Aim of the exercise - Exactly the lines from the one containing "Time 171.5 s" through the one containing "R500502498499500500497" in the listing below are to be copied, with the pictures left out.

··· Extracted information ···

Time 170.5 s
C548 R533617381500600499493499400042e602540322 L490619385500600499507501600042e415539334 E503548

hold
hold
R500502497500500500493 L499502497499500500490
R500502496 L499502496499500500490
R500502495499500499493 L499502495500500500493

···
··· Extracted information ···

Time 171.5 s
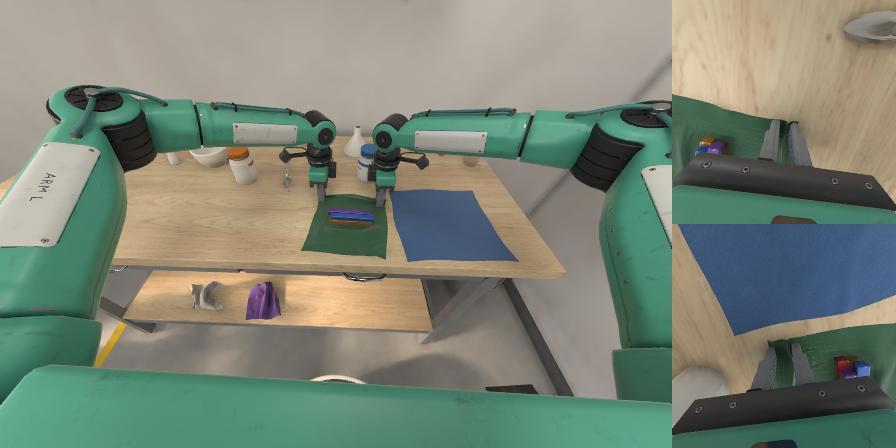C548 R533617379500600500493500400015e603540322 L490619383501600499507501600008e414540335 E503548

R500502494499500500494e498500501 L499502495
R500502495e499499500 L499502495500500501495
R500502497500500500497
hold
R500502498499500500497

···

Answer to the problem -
Time 171.5 s
C548 R533617379500600500493500400015e603540322 L490619383501600499507501600008e414540335 E503548

R500502494499500500494e498500501 L499502495
R500502495e499499500 L499502495500500501495
R500502497500500500497
hold
R500502498499500500497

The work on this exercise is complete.